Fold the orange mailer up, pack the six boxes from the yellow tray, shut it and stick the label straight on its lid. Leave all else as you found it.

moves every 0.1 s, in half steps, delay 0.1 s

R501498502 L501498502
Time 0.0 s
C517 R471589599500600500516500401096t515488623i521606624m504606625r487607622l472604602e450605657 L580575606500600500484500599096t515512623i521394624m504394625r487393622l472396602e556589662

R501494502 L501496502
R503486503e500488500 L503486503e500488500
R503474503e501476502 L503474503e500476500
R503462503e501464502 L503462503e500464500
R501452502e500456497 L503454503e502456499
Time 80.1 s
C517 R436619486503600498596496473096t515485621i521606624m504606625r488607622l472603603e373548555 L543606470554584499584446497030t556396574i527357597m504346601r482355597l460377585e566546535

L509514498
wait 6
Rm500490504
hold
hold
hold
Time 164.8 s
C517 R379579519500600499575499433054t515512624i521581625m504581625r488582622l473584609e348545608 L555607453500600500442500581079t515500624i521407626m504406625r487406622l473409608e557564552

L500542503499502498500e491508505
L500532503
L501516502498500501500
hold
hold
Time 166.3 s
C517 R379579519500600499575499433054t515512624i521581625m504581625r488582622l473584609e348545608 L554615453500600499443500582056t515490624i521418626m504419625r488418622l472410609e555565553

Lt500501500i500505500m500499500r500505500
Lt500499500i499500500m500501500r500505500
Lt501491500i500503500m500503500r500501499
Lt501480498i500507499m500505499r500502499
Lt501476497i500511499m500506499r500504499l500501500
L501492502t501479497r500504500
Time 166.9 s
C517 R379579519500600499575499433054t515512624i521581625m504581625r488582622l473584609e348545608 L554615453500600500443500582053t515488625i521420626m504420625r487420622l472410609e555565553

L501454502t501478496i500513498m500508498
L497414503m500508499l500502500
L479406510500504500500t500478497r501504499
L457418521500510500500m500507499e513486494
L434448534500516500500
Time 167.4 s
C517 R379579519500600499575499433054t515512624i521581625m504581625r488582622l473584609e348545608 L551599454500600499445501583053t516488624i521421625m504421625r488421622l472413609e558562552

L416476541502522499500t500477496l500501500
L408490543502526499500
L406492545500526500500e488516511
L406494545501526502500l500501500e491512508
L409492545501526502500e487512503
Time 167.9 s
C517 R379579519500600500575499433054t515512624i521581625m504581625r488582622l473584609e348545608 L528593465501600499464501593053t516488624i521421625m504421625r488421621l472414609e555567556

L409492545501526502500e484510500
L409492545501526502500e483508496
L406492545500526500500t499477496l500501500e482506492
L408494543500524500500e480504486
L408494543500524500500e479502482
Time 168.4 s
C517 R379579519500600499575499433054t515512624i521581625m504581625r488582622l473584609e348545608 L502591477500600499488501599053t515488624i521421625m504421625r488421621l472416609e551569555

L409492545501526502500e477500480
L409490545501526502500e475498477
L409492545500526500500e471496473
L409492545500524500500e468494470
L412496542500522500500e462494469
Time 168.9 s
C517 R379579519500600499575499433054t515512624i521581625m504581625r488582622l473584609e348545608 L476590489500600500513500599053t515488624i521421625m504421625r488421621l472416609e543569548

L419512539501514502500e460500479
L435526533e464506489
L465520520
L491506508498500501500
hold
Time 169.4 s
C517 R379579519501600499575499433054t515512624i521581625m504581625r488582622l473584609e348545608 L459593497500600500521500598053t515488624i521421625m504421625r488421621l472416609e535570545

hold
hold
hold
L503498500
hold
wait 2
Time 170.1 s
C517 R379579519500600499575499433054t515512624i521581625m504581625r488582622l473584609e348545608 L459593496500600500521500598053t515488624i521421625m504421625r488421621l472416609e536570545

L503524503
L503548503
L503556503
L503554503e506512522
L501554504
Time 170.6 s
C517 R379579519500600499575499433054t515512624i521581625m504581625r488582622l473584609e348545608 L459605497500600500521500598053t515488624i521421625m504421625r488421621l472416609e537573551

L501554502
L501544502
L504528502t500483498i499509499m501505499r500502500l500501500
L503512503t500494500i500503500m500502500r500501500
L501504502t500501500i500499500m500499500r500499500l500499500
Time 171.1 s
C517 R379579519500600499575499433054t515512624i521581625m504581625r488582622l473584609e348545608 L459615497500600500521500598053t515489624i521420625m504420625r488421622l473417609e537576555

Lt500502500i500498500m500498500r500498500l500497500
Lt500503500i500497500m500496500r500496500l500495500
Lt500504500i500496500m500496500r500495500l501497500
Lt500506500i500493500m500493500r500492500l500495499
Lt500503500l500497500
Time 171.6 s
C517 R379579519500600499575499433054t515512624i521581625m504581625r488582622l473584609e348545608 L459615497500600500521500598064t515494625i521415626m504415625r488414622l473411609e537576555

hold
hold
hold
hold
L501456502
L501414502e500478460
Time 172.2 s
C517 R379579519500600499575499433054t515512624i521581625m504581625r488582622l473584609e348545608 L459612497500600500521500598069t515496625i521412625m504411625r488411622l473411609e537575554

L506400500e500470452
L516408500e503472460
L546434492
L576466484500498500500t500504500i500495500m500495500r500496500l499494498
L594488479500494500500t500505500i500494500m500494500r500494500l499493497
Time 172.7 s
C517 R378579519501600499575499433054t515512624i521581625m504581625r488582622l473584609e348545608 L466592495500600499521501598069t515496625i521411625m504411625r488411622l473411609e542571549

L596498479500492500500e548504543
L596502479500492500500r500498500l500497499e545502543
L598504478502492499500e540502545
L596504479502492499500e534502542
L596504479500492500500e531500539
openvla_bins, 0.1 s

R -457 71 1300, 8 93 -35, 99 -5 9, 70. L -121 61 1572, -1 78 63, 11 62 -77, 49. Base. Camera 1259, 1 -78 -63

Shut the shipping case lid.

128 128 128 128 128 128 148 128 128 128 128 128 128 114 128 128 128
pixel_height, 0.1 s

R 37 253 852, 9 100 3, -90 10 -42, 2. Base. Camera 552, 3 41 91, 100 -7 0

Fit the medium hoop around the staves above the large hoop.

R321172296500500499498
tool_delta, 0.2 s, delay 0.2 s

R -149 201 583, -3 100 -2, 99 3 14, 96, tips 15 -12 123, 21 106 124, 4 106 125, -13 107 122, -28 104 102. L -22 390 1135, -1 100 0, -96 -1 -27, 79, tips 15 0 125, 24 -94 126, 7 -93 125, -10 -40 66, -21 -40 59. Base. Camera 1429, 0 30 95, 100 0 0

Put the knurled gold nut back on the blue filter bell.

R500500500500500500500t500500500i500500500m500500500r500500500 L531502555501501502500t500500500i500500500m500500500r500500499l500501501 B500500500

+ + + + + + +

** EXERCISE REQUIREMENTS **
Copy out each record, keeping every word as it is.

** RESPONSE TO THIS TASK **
Fold the orange mailer up, pack the six boxes from the yellow tray, shut it and stick the label straight on its lid. Leave all else as you found it.

moves every 0.1 s, in half steps, delay 0.1 s

R501498502 L501498502
Time 0.0 s
C517 R471589599500600500516500401096t515488623i521606624m504606625r487607622l472604602e450605657 L580575606500600500484500599096t515512623i521394624m504394625r487393622l472396602e556589662

R501494502 L501496502
R503486503e500488500 L503486503e500488500
R503474503e501476502 L503474503e500476500
R503462503e501464502 L503462503e500464500
R501452502e500456497 L503454503e502456499
Time 80.1 s
C517 R436619486503600498596496473096t515485621i521606624m504606625r488607622l472603603e373548555 L543606470554584499584446497030t556396574i527357597m504346601r482355597l460377585e566546535

L509514498
wait 6
Rm500490504
hold
hold
hold
Time 164.8 s
C517 R379579519500600499575499433054t515512624i521581625m504581625r488582622l473584609e348545608 L555607453500600500442500581079t515500624i521407626m504406625r487406622l473409608e557564552

L500542503499502498500e491508505
L500532503
L501516502498500501500
hold
hold
Time 166.3 s
C517 R379579519500600499575499433054t515512624i521581625m504581625r488582622l473584609e348545608 L554615453500600499443500582056t515490624i521418626m504419625r488418622l472410609e555565553

Lt500501500i500505500m500499500r500505500
Lt500499500i499500500m500501500r500505500
Lt501491500i500503500m500503500r500501499
Lt501480498i500507499m500505499r500502499
Lt501476497i500511499m500506499r500504499l500501500
L501492502t501479497r500504500
Time 166.9 s
C517 R379579519500600499575499433054t515512624i521581625m504581625r488582622l473584609e348545608 L554615453500600500443500582053t515488625i521420626m504420625r487420622l472410609e555565553

L501454502t501478496i500513498m500508498
L497414503m500508499l500502500
L479406510500504500500t500478497r501504499
L457418521500510500500m500507499e513486494
L434448534500516500500
Time 167.4 s
C517 R379579519500600499575499433054t515512624i521581625m504581625r488582622l473584609e348545608 L551599454500600499445501583053t516488624i521421625m504421625r488421622l472413609e558562552

L416476541502522499500t500477496l500501500
L408490543502526499500
L406492545500526500500e488516511
L406494545501526502500l500501500e491512508
L409492545501526502500e487512503
Time 167.9 s
C517 R379579519500600500575499433054t515512624i521581625m504581625r488582622l473584609e348545608 L528593465501600499464501593053t516488624i521421625m504421625r488421621l472414609e555567556

L409492545501526502500e484510500
L409492545501526502500e483508496
L406492545500526500500t499477496l500501500e482506492
L408494543500524500500e480504486
L408494543500524500500e479502482
Time 168.4 s
C517 R379579519500600499575499433054t515512624i521581625m504581625r488582622l473584609e348545608 L502591477500600499488501599053t515488624i521421625m504421625r488421621l472416609e551569555

L409492545501526502500e477500480
L409490545501526502500e475498477
L409492545500526500500e471496473
L409492545500524500500e468494470
L412496542500522500500e462494469
Time 168.9 s
C517 R379579519500600499575499433054t515512624i521581625m504581625r488582622l473584609e348545608 L476590489500600500513500599053t515488624i521421625m504421625r488421621l472416609e543569548

L419512539501514502500e460500479
L435526533e464506489
L465520520
L491506508498500501500
hold
Time 169.4 s
C517 R379579519501600499575499433054t515512624i521581625m504581625r488582622l473584609e348545608 L459593497500600500521500598053t515488624i521421625m504421625r488421621l472416609e535570545

hold
hold
hold
L503498500
hold
wait 2
Time 170.1 s
C517 R379579519500600499575499433054t515512624i521581625m504581625r488582622l473584609e348545608 L459593496500600500521500598053t515488624i521421625m504421625r488421621l472416609e536570545

L503524503
L503548503
L503556503
L503554503e506512522
L501554504
Time 170.6 s
C517 R379579519500600499575499433054t515512624i521581625m504581625r488582622l473584609e348545608 L459605497500600500521500598053t515488624i521421625m504421625r488421621l472416609e537573551

L501554502
L501544502
L504528502t500483498i499509499m501505499r500502500l500501500
L503512503t500494500i500503500m500502500r500501500
L501504502t500501500i500499500m500499500r500499500l500499500
Time 171.1 s
C517 R379579519500600499575499433054t515512624i521581625m504581625r488582622l473584609e348545608 L459615497500600500521500598053t515489624i521420625m504420625r488421622l473417609e537576555

Lt500502500i500498500m500498500r500498500l500497500
Lt500503500i500497500m500496500r500496500l500495500
Lt500504500i500496500m500496500r500495500l501497500
Lt500506500i500493500m500493500r500492500l500495499
Lt500503500l500497500
Time 171.6 s
C517 R379579519500600499575499433054t515512624i521581625m504581625r488582622l473584609e348545608 L459615497500600500521500598064t515494625i521415626m504415625r488414622l473411609e537576555

hold
hold
hold
hold
L501456502
L501414502e500478460
Time 172.2 s
C517 R379579519500600499575499433054t515512624i521581625m504581625r488582622l473584609e348545608 L459612497500600500521500598069t515496625i521412625m504411625r488411622l473411609e537575554

L506400500e500470452
L516408500e503472460
L546434492
L576466484500498500500t500504500i500495500m500495500r500496500l499494498
L594488479500494500500t500505500i500494500m500494500r500494500l499493497
Time 172.7 s
C517 R378579519501600499575499433054t515512624i521581625m504581625r488582622l473584609e348545608 L466592495500600499521501598069t515496625i521411625m504411625r488411622l473411609e542571549

L596498479500492500500e548504543
L596502479500492500500r500498500l500497499e545502543
L598504478502492499500e540502545
L596504479502492499500e534502542
L596504479500492500500e531500539
openvla_bins, 0.1 s

R -457 71 1300, 8 93 -35, 99 -5 9, 70. L -121 61 1572, -1 78 63, 11 62 -77, 49. Base. Camera 1259, 1 -78 -63

Shut the shipping case lid.

128 128 128 128 128 128 148 128 128 128 128 128 128 114 128 128 128
pixel_height, 0.1 s

R 37 253 852, 9 100 3, -90 10 -42, 2. Base. Camera 552, 3 41 91, 100 -7 0

Fit the medium hoop around the staves above the large hoop.

R321172296500500499498
tool_delta, 0.2 s, delay 0.2 s

R -149 201 583, -3 100 -2, 99 3 14, 96, tips 15 -12 123, 21 106 124, 4 106 125, -13 107 122, -28 104 102. L -22 390 1135, -1 100 0, -96 -1 -27, 79, tips 15 0 125, 24 -94 126, 7 -93 125, -10 -40 66, -21 -40 59. Base. Camera 1429, 0 30 95, 100 0 0

Put the knurled gold nut back on the blue filter bell.

R500500500500500500500t500500500i500500500m500500500r500500500 L531502555501501502500t500500500i500500500m500500500r500500499l500501501 B500500500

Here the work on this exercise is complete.